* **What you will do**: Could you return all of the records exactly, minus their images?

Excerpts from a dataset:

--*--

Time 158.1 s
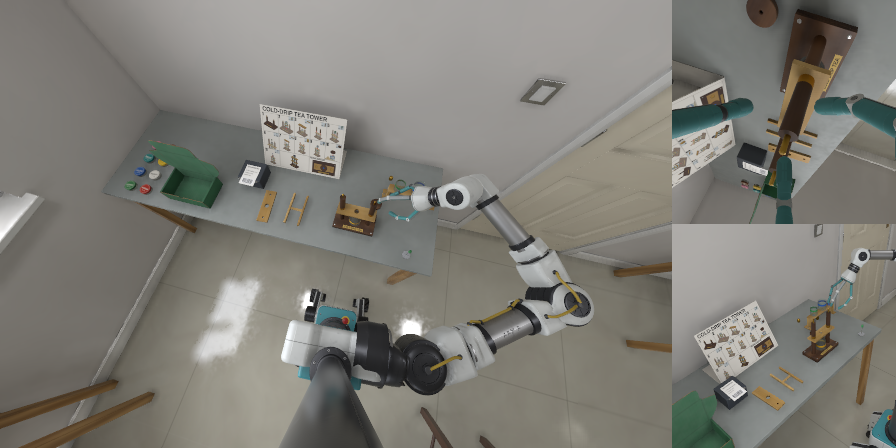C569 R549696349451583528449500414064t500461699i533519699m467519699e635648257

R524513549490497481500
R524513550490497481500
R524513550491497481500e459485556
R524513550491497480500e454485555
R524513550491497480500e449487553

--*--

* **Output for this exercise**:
Time 158.1 s
C569 R549696349451583528449500414064t500461699i533519699m467519699e635648257

R524513549490497481500
R524513550490497481500
R524513550491497481500e459485556
R524513550491497480500e454485555
R524513550491497480500e449487553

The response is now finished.